THE MAN OF TRUTH RAJIV DIXIT JI’S ANALYTICAL LECTURE ON 9/11 TRAGEDY

 

Biography Of Rajiv DixitUnknown-47

Rajiv Dixit was India’s great personality and It was one of Indian who deserved  for calling True Indian Revolutionary and Patriotic .

I am thinking from long time to write the biography of Shri Rajiv Dixit .
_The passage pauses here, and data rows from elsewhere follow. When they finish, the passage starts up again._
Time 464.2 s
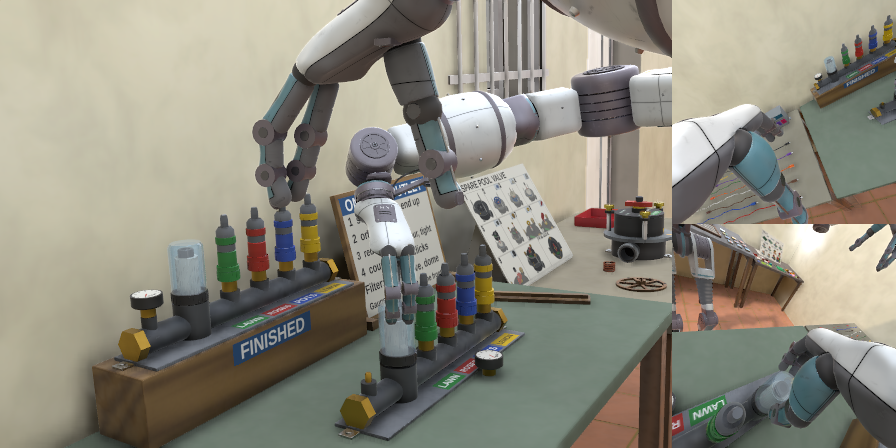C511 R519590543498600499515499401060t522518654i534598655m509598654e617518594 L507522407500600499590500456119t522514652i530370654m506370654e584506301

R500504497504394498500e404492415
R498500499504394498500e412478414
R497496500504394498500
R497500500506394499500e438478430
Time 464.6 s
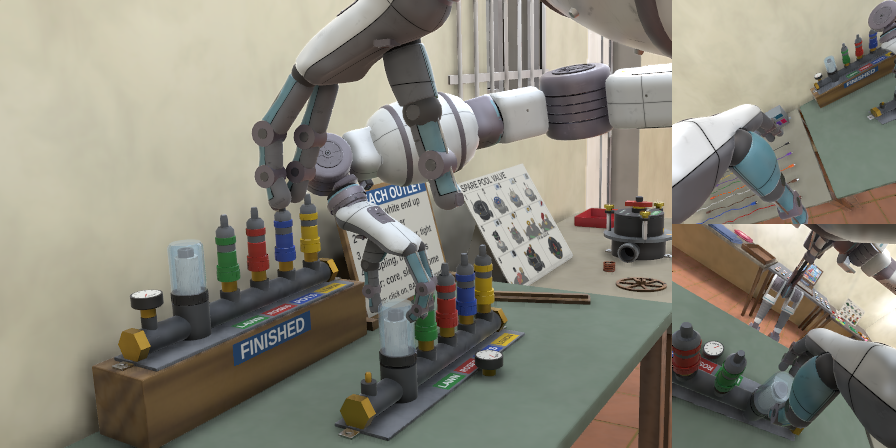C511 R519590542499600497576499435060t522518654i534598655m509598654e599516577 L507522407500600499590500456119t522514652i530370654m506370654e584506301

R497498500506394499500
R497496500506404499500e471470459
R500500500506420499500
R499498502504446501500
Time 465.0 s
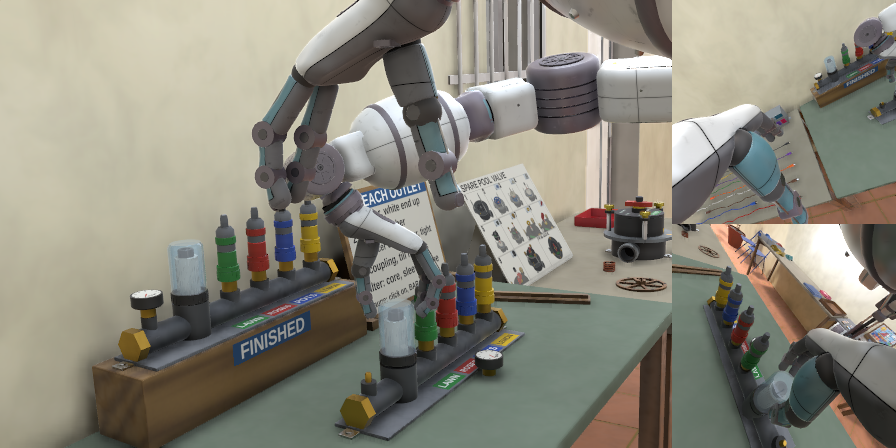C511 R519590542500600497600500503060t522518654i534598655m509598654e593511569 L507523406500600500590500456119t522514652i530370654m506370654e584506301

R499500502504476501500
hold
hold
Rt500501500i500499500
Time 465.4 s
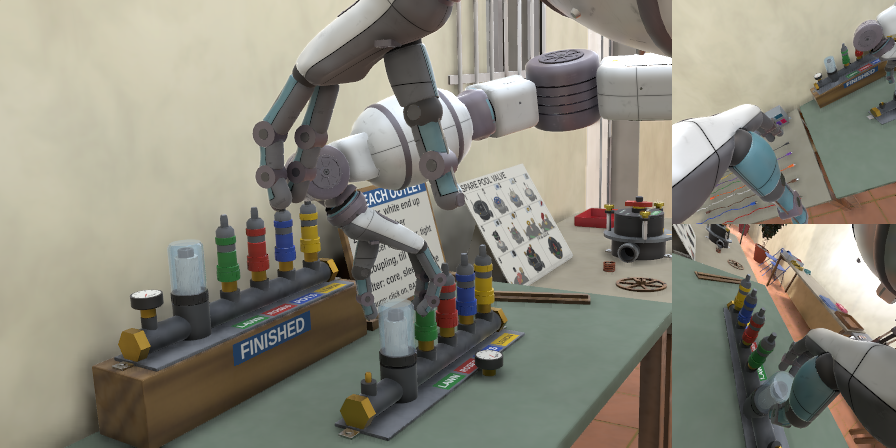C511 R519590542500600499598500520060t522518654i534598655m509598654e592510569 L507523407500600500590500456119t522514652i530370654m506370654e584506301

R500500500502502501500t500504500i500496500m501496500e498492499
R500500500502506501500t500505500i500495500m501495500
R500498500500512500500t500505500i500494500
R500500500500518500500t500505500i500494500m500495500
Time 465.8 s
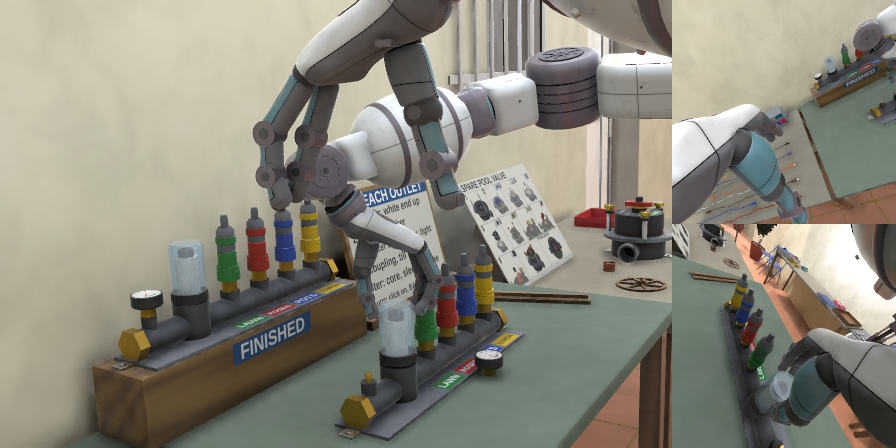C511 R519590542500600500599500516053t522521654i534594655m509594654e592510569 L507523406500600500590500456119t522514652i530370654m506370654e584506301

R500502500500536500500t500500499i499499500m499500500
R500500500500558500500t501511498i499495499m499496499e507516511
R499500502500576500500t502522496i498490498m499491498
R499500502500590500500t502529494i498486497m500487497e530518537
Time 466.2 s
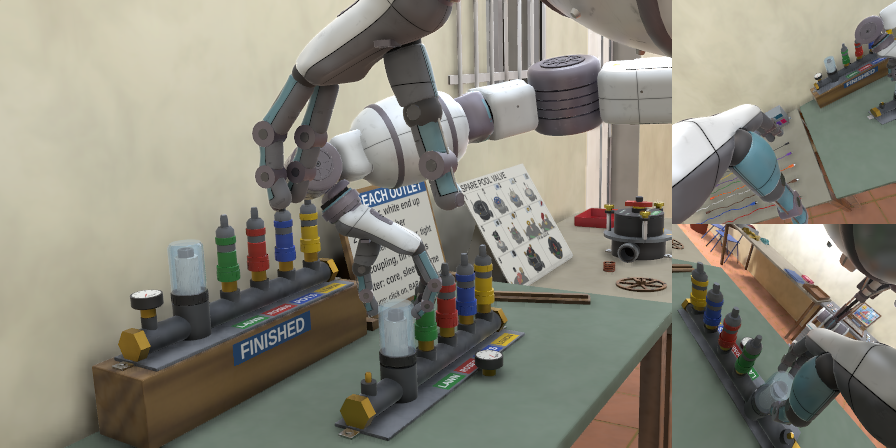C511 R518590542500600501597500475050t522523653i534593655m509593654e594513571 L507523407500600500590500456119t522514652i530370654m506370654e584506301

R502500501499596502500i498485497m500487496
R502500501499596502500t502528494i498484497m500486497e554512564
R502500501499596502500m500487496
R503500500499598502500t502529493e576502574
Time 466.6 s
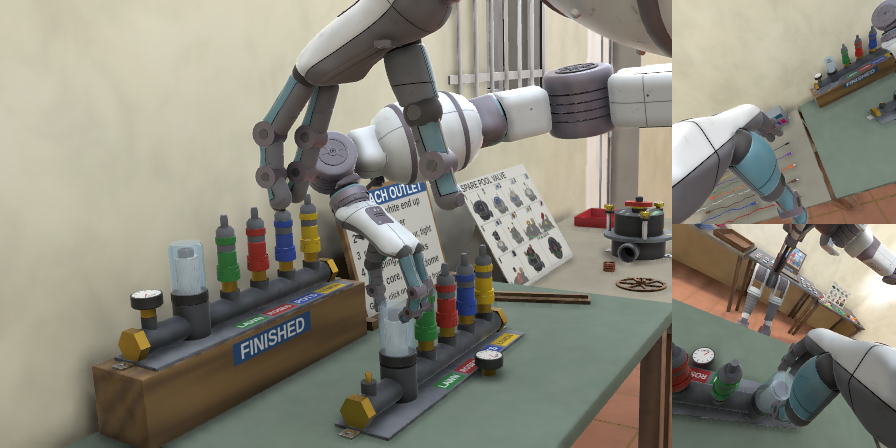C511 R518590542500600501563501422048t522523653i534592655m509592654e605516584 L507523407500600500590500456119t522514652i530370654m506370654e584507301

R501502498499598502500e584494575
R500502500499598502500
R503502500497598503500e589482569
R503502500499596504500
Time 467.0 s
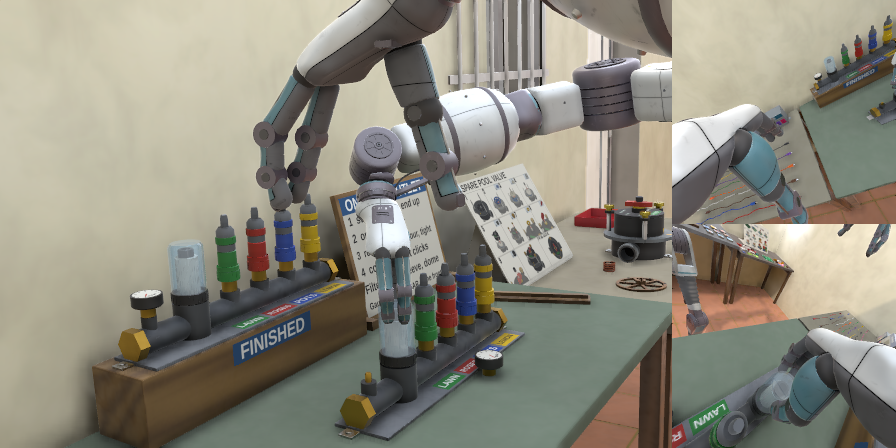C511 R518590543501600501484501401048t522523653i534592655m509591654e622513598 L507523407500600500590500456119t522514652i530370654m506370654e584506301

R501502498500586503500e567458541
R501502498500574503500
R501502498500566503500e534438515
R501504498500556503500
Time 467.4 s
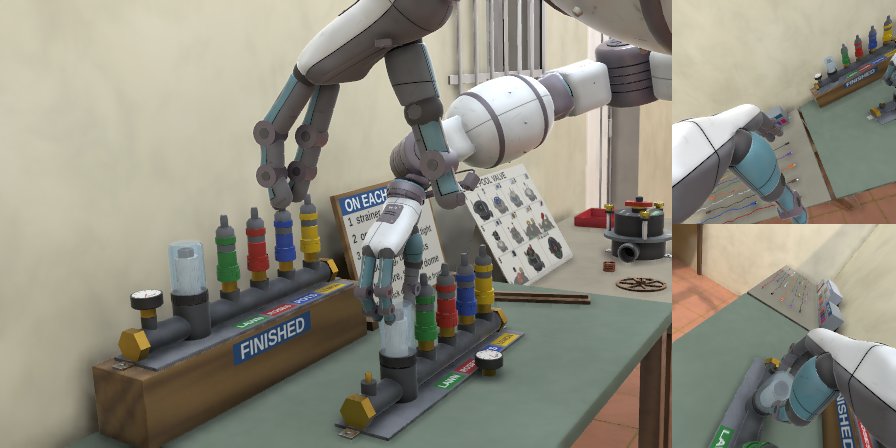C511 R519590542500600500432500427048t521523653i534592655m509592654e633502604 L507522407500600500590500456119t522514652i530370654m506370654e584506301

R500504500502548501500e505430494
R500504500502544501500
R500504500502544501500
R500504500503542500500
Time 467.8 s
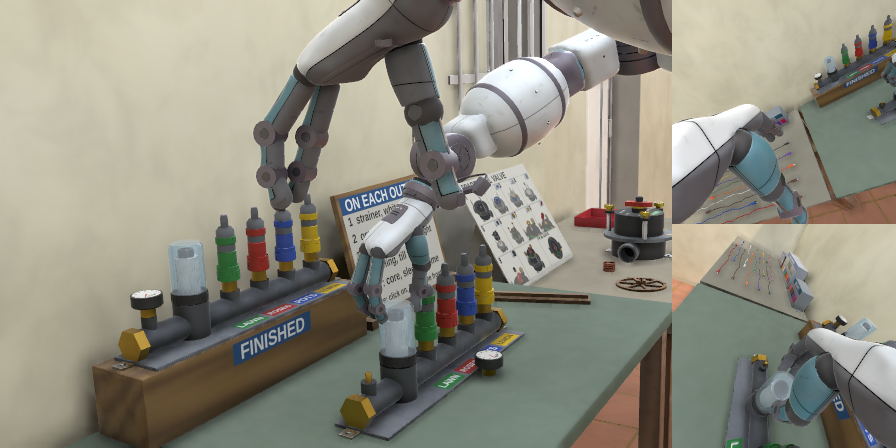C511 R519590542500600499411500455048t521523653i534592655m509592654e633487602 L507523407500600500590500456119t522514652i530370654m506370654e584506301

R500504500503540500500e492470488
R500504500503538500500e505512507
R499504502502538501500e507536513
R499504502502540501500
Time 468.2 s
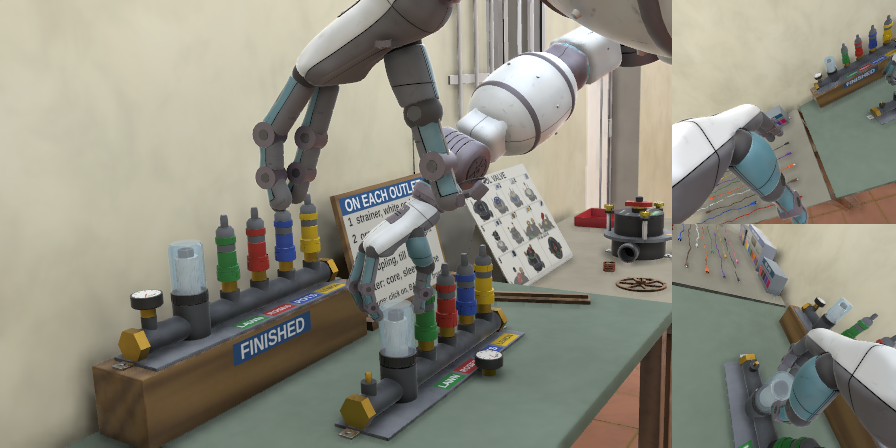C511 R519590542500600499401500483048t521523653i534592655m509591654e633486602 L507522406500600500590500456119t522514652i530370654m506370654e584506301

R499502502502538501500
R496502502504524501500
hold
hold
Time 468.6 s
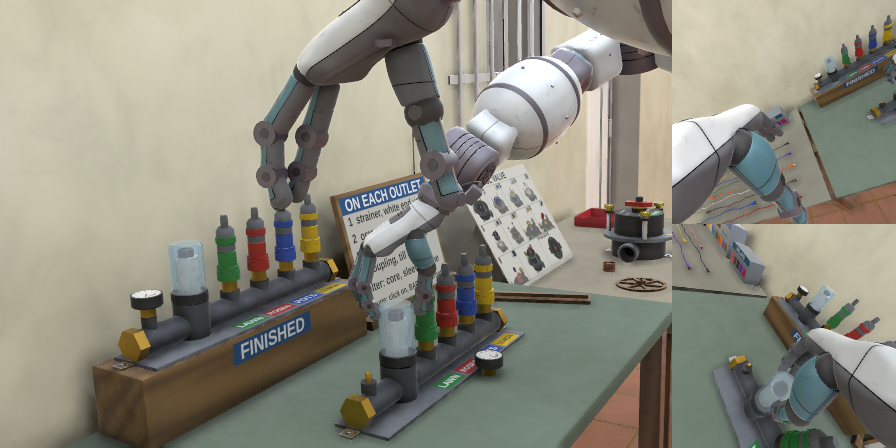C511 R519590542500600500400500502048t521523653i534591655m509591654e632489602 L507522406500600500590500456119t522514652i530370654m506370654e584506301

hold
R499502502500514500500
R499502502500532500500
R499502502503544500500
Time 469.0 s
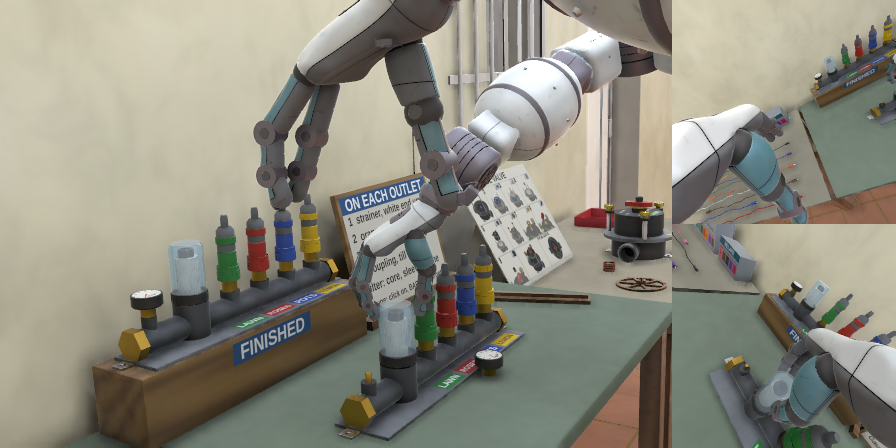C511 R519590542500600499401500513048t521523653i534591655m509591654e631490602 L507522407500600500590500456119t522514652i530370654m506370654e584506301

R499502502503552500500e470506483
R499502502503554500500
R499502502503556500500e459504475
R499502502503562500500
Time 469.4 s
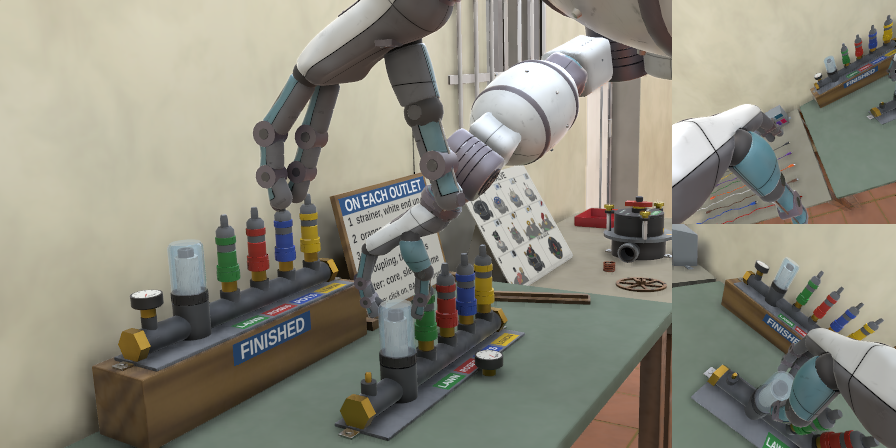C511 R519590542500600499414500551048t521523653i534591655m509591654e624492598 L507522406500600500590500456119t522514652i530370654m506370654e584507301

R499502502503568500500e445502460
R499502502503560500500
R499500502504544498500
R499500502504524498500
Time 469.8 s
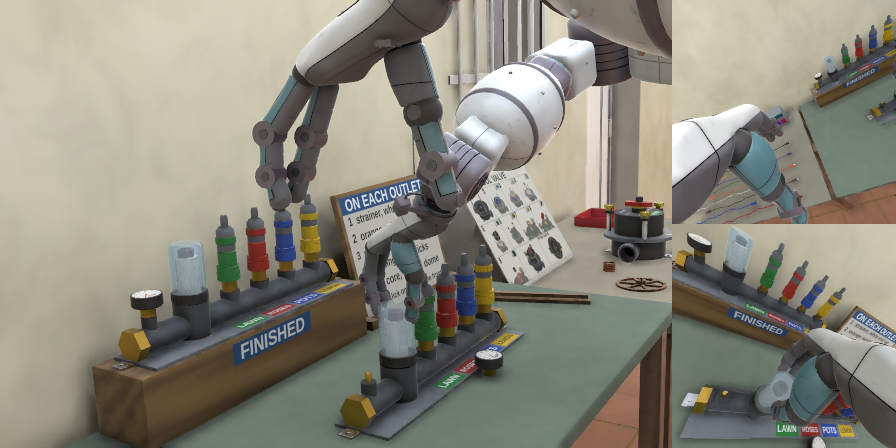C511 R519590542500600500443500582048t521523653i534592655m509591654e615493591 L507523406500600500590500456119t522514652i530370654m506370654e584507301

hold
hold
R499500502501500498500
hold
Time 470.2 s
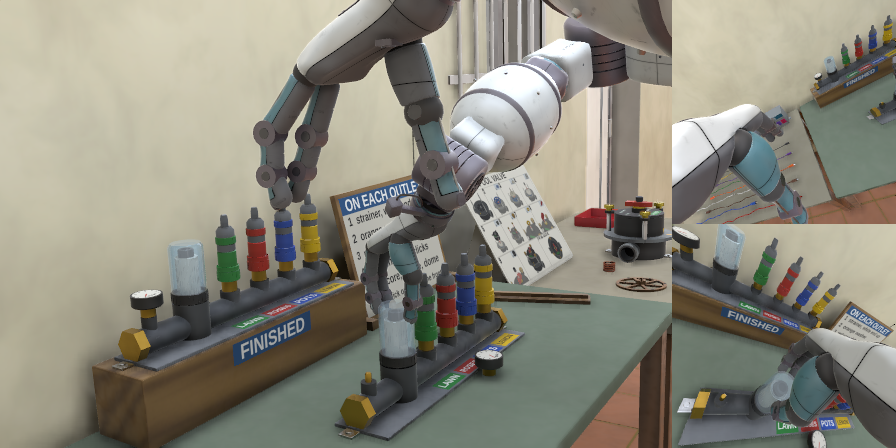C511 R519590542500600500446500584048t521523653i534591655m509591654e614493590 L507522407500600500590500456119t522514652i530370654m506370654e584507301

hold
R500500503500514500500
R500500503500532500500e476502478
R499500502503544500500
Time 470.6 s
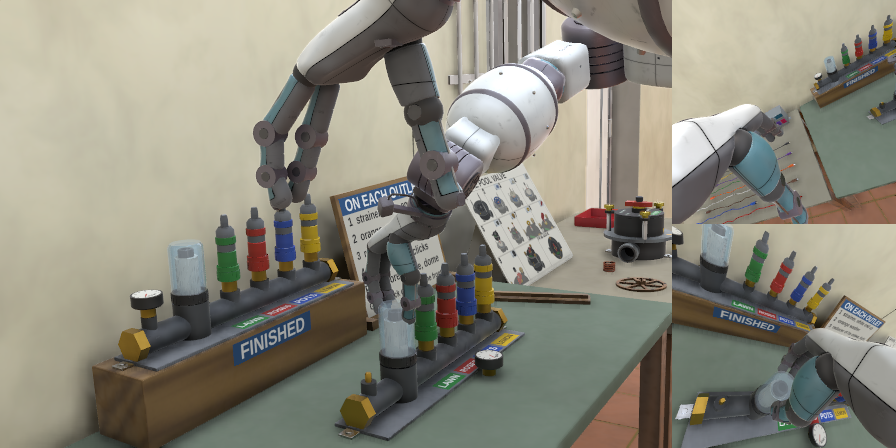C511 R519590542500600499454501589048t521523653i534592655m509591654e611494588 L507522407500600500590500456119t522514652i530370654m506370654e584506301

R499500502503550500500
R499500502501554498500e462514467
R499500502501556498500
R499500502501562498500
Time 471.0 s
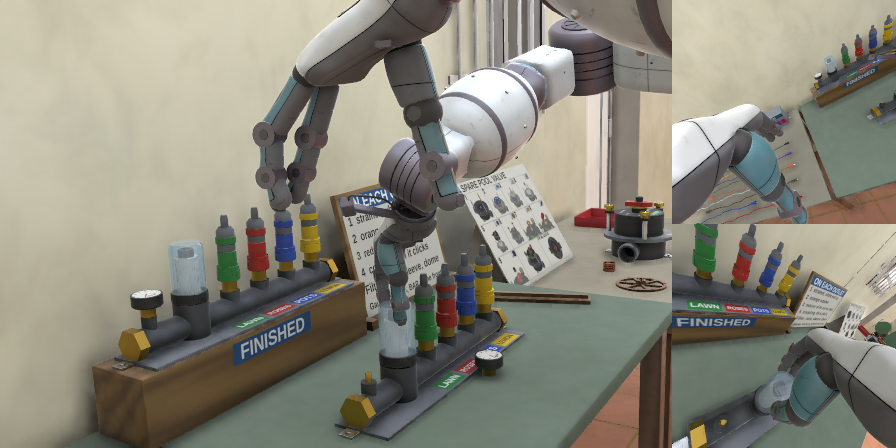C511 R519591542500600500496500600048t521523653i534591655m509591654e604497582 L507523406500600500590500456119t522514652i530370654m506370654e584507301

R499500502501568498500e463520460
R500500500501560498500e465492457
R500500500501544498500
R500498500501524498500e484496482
Rajiv Dixit who was struggling past 20 years against multinational companies and wanted  to protect Indian freedom . He was born in Allahabad (UP ) and belongs to freedom fighters family . He loved great Indian freedom fighters Bhagat Singh , Chandershakher Ajad , Subash Chander boss , Mahatma Gandhi and other all freedom fighters of Indian from his childhood . He was also Indian scientist and very few people knows that he has worked with APJ Abdul KALAM . He did his Phd in France in Science subject. But, he never used Dr. as sur name. He also worked in France as scientist in telecommunication sector .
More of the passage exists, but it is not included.